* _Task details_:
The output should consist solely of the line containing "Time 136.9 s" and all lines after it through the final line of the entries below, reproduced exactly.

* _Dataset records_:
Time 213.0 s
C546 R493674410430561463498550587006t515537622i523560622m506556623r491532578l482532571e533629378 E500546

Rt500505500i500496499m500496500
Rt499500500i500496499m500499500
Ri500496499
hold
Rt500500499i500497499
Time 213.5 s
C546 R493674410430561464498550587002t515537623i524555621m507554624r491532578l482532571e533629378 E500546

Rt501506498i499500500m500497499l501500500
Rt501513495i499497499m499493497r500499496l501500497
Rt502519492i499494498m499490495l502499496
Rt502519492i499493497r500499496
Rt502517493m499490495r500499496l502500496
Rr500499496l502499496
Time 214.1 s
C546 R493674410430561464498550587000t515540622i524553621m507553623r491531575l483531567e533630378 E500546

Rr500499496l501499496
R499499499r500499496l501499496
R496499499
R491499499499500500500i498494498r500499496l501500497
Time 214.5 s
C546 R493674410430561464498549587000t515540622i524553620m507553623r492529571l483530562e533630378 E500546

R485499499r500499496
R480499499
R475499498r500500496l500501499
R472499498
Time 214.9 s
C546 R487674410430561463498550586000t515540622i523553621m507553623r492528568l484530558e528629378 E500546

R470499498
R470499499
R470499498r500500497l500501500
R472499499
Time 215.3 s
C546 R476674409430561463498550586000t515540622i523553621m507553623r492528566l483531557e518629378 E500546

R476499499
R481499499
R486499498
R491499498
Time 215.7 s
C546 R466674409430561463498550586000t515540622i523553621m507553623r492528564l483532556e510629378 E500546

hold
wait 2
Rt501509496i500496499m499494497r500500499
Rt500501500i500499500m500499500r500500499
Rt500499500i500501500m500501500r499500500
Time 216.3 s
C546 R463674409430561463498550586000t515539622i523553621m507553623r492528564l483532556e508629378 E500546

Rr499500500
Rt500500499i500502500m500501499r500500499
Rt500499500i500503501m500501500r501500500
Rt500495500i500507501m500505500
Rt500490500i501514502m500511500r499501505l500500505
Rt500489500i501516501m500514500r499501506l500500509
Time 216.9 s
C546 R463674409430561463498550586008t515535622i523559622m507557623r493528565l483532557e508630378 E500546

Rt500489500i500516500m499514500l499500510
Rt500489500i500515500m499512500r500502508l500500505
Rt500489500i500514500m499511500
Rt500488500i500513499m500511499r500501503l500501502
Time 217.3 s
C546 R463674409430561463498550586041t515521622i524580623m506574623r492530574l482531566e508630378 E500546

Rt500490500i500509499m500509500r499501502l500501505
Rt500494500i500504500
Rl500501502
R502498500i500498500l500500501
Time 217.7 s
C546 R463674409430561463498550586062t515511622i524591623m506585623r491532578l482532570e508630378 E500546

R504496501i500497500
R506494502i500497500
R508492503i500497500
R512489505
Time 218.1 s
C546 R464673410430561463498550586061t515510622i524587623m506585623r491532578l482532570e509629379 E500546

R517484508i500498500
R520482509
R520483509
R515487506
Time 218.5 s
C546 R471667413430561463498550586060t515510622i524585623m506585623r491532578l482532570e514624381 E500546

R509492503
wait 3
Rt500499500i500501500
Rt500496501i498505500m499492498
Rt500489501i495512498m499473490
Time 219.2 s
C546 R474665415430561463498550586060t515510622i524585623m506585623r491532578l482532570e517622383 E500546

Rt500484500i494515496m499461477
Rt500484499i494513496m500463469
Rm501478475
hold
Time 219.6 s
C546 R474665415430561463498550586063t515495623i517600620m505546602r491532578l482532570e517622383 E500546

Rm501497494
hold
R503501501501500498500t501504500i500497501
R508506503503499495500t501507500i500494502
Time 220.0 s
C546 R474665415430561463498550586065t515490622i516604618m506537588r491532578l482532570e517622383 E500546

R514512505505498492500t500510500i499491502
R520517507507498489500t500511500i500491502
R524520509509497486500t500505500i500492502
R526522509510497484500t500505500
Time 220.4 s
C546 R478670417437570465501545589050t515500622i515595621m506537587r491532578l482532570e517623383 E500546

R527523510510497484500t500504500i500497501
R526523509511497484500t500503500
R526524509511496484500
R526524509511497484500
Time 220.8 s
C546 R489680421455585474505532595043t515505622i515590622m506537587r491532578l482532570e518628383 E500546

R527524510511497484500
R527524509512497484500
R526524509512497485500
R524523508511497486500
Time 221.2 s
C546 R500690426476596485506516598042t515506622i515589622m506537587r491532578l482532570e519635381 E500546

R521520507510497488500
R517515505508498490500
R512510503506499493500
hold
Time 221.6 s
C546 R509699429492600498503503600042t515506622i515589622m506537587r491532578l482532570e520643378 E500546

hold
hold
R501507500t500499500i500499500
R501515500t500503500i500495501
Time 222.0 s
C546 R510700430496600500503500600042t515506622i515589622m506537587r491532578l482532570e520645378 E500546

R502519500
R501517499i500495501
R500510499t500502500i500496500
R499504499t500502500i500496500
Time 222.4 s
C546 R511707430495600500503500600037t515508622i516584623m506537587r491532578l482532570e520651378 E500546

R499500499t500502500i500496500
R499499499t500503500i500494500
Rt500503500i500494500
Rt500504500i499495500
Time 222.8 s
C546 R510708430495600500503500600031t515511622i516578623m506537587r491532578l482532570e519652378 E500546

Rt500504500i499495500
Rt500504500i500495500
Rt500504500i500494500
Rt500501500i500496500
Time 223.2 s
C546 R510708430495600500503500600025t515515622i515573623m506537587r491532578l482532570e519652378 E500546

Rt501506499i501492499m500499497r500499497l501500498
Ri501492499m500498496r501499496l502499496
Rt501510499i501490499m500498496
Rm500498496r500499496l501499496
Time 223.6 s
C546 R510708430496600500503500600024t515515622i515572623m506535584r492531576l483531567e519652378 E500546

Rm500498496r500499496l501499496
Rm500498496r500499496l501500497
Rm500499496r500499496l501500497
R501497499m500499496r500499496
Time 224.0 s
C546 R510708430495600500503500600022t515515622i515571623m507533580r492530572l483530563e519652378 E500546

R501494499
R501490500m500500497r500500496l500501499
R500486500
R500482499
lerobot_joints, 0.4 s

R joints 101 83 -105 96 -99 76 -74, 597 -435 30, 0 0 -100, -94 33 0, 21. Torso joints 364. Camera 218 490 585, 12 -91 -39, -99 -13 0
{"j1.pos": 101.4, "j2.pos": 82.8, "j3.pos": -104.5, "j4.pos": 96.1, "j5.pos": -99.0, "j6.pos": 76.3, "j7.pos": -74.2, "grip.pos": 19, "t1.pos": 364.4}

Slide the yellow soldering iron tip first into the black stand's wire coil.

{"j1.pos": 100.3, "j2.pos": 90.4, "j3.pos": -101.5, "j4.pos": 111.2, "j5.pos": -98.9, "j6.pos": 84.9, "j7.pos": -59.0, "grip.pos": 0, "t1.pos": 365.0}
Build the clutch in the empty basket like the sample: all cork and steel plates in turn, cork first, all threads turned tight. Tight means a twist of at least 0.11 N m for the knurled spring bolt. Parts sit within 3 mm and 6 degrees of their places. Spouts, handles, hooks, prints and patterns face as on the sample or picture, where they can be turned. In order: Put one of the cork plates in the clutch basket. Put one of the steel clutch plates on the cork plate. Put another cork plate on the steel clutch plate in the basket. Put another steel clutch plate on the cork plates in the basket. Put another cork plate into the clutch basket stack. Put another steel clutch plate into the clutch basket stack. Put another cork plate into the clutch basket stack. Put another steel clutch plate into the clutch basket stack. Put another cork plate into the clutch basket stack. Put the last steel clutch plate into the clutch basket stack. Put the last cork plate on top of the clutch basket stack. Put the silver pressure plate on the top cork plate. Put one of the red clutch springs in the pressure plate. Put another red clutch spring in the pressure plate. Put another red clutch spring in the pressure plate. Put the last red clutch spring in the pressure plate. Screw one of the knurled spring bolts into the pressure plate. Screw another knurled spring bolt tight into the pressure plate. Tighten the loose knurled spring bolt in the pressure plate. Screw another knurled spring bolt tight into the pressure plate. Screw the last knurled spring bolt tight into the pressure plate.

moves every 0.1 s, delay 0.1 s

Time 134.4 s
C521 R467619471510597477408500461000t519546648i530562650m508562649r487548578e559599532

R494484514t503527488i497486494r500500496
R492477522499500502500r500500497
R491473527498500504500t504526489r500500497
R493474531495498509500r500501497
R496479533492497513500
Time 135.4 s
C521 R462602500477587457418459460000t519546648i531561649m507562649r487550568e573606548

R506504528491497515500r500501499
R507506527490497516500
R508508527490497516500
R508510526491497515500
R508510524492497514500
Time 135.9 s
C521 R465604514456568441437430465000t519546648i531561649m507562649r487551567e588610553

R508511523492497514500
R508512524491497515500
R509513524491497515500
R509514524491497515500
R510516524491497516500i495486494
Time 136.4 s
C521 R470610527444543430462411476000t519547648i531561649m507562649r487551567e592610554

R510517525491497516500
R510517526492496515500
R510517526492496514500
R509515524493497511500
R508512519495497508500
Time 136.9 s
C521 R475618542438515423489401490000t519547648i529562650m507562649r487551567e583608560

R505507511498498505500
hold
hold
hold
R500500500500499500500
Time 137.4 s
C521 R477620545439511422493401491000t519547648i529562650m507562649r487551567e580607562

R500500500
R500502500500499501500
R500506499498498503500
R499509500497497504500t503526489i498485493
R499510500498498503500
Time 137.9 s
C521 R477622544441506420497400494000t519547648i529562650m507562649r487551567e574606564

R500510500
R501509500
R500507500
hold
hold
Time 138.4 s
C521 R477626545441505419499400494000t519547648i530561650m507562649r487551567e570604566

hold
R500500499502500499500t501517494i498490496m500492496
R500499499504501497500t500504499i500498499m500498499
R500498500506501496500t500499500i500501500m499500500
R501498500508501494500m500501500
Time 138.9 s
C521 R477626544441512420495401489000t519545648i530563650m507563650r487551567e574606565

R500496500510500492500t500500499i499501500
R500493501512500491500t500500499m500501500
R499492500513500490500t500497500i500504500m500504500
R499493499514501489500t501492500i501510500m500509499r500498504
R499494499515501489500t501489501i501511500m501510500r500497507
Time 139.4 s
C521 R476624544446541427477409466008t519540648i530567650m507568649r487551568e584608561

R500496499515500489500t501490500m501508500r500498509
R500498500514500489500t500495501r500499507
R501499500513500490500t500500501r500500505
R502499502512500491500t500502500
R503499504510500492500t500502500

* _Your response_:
Time 136.9 s
C521 R475618542438515423489401490000t519547648i529562650m507562649r487551567e583608560

R505507511498498505500
hold
hold
hold
R500500500500499500500
Time 137.4 s
C521 R477620545439511422493401491000t519547648i529562650m507562649r487551567e580607562

R500500500
R500502500500499501500
R500506499498498503500
R499509500497497504500t503526489i498485493
R499510500498498503500
Time 137.9 s
C521 R477622544441506420497400494000t519547648i529562650m507562649r487551567e574606564

R500510500
R501509500
R500507500
hold
hold
Time 138.4 s
C521 R477626545441505419499400494000t519547648i530561650m507562649r487551567e570604566

hold
R500500499502500499500t501517494i498490496m500492496
R500499499504501497500t500504499i500498499m500498499
R500498500506501496500t500499500i500501500m499500500
R501498500508501494500m500501500
Time 138.9 s
C521 R477626544441512420495401489000t519545648i530563650m507563650r487551567e574606565

R500496500510500492500t500500499i499501500
R500493501512500491500t500500499m500501500
R499492500513500490500t500497500i500504500m500504500
R499493499514501489500t501492500i501510500m500509499r500498504
R499494499515501489500t501489501i501511500m501510500r500497507
Time 139.4 s
C521 R476624544446541427477409466008t519540648i530567650m507568649r487551568e584608561

R500496499515500489500t501490500m501508500r500498509
R500498500514500489500t500495501r500499507
R501499500513500490500t500500501r500500505
R502499502512500491500t500502500
R503499504510500492500t500502500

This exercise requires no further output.